Rewind

Exhibition curated by Nicole Sarmiento featuring the work of Gabrielle Goliath & Dathini Mzayiya 

Rewind brings Gabrielle Goliath and Dathini Mzayiya’s visual and sonoric work to the Centre for African Studies Gallery. Both artists grapple with the complexities, contradictions and violences of the everyday in this place we call South Africa. As a title for this show, Rewind points towards questions of temporality: of going back, re-visiting, re-membering or re-living. Their work implodes on the notion that time is linear, neatly packaged into ‘pasts’, ‘presents’ and ‘futures’, presenting us with a profound commentary on the multiple temporalities we inhabit.

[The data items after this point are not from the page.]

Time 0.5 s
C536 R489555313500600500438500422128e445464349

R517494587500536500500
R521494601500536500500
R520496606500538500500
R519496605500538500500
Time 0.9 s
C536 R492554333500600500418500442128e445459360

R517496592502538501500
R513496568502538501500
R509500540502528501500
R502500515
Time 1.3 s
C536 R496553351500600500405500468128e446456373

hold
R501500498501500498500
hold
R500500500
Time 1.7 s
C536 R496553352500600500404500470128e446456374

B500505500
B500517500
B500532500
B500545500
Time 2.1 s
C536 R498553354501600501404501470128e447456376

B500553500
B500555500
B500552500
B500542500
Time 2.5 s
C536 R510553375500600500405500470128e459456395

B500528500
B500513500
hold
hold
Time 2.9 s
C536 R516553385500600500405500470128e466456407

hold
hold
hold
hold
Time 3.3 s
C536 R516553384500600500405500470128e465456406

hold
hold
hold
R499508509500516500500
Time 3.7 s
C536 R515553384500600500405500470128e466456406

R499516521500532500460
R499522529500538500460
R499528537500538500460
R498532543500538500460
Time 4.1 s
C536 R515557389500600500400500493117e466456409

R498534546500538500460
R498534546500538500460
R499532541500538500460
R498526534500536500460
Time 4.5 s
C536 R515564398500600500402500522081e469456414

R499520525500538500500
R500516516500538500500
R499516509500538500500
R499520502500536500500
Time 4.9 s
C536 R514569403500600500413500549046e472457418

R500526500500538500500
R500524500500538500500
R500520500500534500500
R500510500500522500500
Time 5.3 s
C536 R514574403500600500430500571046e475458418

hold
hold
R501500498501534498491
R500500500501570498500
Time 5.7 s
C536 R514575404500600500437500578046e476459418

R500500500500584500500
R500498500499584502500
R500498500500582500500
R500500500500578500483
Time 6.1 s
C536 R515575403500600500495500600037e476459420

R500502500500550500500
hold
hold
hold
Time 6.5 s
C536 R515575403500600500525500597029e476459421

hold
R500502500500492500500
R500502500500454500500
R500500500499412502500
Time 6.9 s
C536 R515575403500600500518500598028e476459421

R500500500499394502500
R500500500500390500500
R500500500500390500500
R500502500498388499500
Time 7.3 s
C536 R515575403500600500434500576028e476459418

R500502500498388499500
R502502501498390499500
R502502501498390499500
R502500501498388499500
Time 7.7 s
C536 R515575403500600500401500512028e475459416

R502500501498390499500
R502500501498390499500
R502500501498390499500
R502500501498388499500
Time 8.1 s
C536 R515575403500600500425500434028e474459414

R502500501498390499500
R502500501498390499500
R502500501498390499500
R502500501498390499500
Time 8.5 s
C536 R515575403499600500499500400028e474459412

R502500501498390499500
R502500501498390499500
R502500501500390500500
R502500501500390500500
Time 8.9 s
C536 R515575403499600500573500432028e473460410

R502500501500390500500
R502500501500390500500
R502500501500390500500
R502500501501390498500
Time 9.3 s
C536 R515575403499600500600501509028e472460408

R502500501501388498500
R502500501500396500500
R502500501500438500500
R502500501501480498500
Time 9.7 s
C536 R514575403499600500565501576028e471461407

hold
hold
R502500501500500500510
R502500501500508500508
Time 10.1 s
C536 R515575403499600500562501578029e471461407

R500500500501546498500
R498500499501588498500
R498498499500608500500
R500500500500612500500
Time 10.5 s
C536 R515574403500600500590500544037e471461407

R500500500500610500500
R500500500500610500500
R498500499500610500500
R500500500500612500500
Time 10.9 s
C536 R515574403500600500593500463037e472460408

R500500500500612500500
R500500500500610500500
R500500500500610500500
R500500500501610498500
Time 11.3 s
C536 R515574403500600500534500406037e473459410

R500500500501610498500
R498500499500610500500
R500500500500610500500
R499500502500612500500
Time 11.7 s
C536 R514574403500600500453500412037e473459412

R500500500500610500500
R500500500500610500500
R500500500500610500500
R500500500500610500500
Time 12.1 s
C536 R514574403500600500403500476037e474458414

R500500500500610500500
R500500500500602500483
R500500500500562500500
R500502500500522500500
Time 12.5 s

Neither linear nor cyclical, the work of these two artists speaks to notions of co- presence; of depth, layers and recapitulation. The violence that haunts the present is not one that we can simply call postcolonial or postapartheid. Rather, it is useful to think of events, of wounds, that are constantly repeated, relived and recapitulated, calling to mind that we live as inheritors of a past that remains difficult to name and yet oversaturates our contemporary moment. The business of naming does not elude their work, but is posed as an imperative, or a call to act, imagine and rethink the now in the context of that co-presence.

This October, 2012, we mark not only the recent tragedy at Marikana, but we do so while also re-calling Sharpeville, Soweto, Jagersfontein. Further away, we remember the invasion of Grenada and the loss of Maurice Bishop. We recently marked the anniversary of another loss, that of the great ancestor Steven Biko. Mzayiya’s work forces us to take a critical look at today in the context of the past, and those events we still mourn and have yet to name. Goliath’s very personal journey, and her ceremonial treatment of the singularity of a life, speaks to a kind of violence that is so normalized it is not regarded as anything worth marking. Her work delves into what are viewed as ‘micro’ events, pushed outside the sphere of that which is deemed publicly grievable. Rewind, not as a verb, but as a directive, an imperative to imagine alternative ways of mourning, but also imagining other possible, more human possibilities of life on this planet today.